All devices are designated via the DEVC namelist group. The various parameters associated to devices can be grouped and entered in a PROP namelist group.

Each PROP line is identified by a unique ID, and it is invoked by the DEVC lines that share the same properties. For example, these lines:

 &PROP ID='acme heat detector', QUANTITY='LINK TEMPERATURE',
     ACTIVATION_TEMPERATURE=74. / 
 &DEVC ID='heat detector 1', XYZ=22.88,19.76,7.46,
     PROP_ID='acme heat detector' / 
 &DEVC ID='heat detector 2', XYZ=27.88,19.76,7.46,
     PROP_ID='acme heat detector' /
 &DEVC ID='heat detector 3', XYZ=32.88,19.76,7.46,
     PROP_ID='acme heat detector' /

define a group of heat detectors of the same model.

Every device has an associated QUANTITY. When the QUANTITY value passes above, or below, a prescribed threshold the device is activated or deactivated, and changes its state from .FALSE. to .TRUE. or the other way back.

The threshold can be as simple as a numeric SETPOINT or can be the result of an activation algorithm.

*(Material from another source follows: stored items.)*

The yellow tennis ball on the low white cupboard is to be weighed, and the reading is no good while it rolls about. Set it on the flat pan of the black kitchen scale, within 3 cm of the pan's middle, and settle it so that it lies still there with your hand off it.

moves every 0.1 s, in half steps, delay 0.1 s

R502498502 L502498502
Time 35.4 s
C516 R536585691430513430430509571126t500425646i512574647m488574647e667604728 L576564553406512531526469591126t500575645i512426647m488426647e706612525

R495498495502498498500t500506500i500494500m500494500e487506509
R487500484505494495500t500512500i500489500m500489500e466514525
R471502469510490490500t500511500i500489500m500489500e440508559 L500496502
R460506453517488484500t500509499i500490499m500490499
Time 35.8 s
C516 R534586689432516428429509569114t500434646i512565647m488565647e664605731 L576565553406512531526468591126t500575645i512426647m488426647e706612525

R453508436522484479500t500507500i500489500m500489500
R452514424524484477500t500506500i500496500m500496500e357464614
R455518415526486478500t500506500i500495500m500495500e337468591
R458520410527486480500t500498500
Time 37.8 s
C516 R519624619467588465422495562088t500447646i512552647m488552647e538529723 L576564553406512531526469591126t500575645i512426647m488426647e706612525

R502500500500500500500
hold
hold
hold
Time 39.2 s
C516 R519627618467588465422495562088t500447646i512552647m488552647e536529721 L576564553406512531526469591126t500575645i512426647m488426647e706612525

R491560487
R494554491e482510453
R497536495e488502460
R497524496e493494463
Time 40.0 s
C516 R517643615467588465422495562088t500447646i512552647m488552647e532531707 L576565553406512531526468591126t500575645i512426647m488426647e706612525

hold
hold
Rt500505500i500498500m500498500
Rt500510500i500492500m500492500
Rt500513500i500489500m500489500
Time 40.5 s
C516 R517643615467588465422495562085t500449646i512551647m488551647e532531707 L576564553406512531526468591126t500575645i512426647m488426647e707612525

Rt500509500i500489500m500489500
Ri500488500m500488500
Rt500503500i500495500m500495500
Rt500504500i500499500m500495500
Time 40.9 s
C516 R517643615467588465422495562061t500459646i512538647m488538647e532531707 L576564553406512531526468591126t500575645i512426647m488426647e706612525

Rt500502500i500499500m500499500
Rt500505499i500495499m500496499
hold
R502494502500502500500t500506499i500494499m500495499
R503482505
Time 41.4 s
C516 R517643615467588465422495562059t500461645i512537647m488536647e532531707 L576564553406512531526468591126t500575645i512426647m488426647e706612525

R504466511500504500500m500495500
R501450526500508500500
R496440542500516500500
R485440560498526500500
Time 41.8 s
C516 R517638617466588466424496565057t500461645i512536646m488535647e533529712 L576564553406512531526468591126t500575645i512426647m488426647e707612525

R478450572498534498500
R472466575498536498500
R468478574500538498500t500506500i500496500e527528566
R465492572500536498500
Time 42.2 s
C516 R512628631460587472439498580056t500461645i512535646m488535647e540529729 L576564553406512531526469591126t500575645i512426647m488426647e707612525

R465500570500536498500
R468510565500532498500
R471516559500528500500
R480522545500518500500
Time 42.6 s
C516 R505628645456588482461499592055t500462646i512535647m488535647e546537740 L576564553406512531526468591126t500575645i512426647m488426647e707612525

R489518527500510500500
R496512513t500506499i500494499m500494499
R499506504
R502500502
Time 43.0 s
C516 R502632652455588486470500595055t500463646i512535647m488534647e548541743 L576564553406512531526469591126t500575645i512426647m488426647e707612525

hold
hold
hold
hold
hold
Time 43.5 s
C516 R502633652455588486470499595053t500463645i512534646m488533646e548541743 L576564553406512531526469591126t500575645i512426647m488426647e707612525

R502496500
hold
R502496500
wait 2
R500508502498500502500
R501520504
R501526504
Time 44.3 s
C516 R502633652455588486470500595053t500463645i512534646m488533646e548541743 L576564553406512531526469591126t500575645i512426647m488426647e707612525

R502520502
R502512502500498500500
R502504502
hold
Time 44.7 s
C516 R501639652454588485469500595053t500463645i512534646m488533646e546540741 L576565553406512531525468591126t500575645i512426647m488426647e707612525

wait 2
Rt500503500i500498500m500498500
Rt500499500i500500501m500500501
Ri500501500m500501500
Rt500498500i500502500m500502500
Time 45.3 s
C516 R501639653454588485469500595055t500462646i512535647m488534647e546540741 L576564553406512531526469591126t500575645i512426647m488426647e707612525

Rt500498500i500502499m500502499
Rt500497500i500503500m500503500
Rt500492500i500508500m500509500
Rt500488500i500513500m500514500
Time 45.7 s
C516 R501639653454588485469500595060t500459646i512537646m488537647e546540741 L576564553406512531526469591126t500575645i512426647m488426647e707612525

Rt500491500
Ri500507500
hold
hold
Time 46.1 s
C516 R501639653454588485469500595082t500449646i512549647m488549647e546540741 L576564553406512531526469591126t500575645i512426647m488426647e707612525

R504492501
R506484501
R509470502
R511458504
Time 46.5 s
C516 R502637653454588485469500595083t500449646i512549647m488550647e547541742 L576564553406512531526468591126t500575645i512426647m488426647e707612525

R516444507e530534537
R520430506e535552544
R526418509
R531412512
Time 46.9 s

For example, an activation algorithm is used for sprinklers, heat and smoke detectors...

The following table summarizes some DEVC parameters:

Parameter Type Description Unit Default
ID String Identifier
QUANTITY String Name of quantity to output
XB(6) Real Volume, face or segment of measurement m
XYZ(3) Real Point of measurement m
IOR Integer Index of orientation
ORIENTATION(3) Real Direction vector 0,0,-1
PROP_ID String Associated PROP line
SETPOINT Real Value at which device changes state
TRIP_DETECTION Integer Sign of derivative at first state change 1
INITIAL_STATE Logical Initial state of device .FALSE.
LATCH Logical Device cannot change state multiple times .TRUE.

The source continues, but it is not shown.